USING GENERATIVE ADVERSARIAL NETWORK AS A VALUE-AT-RISK ESTIMATOR
Leino, Akseli (2020-06-10)
USING GENERATIVE ADVERSARIAL NETWORK AS A VALUE-AT-RISK ESTIMATOR
Leino, Akseli
(10.06.2020)
Julkaisu on tekijänoikeussäännösten alainen. Teosta voi lukea ja tulostaa henkilökohtaista käyttöä varten. Käyttö kaupallisiin tarkoituksiin on kielletty.
avoin
Julkaisun pysyvä osoite on:
https://urn.fi/URN:NBN:fi-fe2020062946231
https://urn.fi/URN:NBN:fi-fe2020062946231
Tiivistelmä
Value-at-risk (VaR) estimation is a critical task for modern financial institution. Most methods to estimate VaR rely on classical statistical methods. They produce reliable estimates but there is demand for ever more accurate estimates. Recently there has been major breakthroughs for machine learning models in other fields. This has led to increasing interest in applying machine learning for financial applications. This thesis applies new data-driven machine learning method, generative adversarial network (GAN), for (VaR) estimation. GAN was proposed for fake image generation. Since then it has found applications in multiple domains, such as finance. Estimating the true underlying distribution of financial time series is notoriously difficult task. GAN doesn’t explicitly estimate the underlying distribution but tries to generate new samples from the distribution. This thesis applies a basic GAN model to simulate stock market returns and then estimate the VaR from these.

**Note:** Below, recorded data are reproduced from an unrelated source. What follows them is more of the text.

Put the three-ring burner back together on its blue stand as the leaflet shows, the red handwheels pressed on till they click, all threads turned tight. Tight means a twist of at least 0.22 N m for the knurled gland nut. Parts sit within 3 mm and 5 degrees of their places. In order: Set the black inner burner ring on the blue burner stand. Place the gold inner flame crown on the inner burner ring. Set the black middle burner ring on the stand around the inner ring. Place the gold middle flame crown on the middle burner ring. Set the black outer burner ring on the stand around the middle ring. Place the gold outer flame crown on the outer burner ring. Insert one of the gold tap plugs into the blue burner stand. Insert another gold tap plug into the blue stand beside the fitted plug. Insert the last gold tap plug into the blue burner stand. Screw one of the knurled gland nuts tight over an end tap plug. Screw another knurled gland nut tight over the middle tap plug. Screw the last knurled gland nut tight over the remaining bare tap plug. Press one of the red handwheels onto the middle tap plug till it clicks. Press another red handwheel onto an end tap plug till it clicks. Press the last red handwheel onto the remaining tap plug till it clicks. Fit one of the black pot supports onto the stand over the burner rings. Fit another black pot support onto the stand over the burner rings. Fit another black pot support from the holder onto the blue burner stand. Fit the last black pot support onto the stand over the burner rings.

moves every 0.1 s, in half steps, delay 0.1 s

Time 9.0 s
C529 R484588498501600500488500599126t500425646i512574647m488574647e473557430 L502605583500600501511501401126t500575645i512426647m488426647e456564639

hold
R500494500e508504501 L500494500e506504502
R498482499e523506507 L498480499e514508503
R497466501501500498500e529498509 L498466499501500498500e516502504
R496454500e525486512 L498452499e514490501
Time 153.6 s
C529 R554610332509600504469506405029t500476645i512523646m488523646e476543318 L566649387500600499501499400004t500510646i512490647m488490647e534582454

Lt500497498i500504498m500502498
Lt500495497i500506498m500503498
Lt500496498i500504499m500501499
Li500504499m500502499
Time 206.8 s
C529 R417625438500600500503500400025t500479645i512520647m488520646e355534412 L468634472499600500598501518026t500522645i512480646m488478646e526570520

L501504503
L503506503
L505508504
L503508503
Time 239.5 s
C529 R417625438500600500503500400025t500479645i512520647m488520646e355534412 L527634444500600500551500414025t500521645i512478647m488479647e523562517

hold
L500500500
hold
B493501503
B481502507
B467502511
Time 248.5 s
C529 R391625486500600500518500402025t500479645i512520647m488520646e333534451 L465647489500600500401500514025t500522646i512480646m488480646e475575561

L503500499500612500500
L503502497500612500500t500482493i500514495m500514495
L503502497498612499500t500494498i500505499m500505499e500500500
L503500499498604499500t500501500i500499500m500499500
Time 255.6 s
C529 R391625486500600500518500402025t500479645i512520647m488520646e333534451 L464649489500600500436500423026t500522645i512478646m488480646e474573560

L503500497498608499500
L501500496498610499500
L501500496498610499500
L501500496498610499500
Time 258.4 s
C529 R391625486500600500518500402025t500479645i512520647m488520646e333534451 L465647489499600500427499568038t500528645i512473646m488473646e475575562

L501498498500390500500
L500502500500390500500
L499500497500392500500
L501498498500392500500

The experiments are conducted on S&P500-index. The GAN model is compared to a simple historical simulation baseline. In the experiments it becomes evident that the GAN model lacks robustness and responds poorly to changes in market. The GAN is unable to fully capture the statistical properties of stock market returns. It can replicate a little of the excess kurtosis present in stock market returns and some of the volatility clustering. The results show that the GAN model has tendency to estimate the VaR between a fairly narrow range. This is in contrast to historical simulation, which can respond to changes in the stock market. Machine learning models, especially neural networks like GANs, present challenges to financial practitioners. Although they provide sometimes more accurate estimates than traditional methods, they lack transparency. GANs have shown promise in the literature but suffer from being unstable to train. It is difficult to guess will a trained GAN work as it is meant to work. Regardless of these shortcomings, it is worthwhile to study GANs and other neural networks in finance. They have performed exceptionally in other fields. Researchers must try to open the black-box nature of the models. Interpretability of the models will allow their use in the financial industry. This thesis shows that more research is needed to provide robust estimates that can be relied on.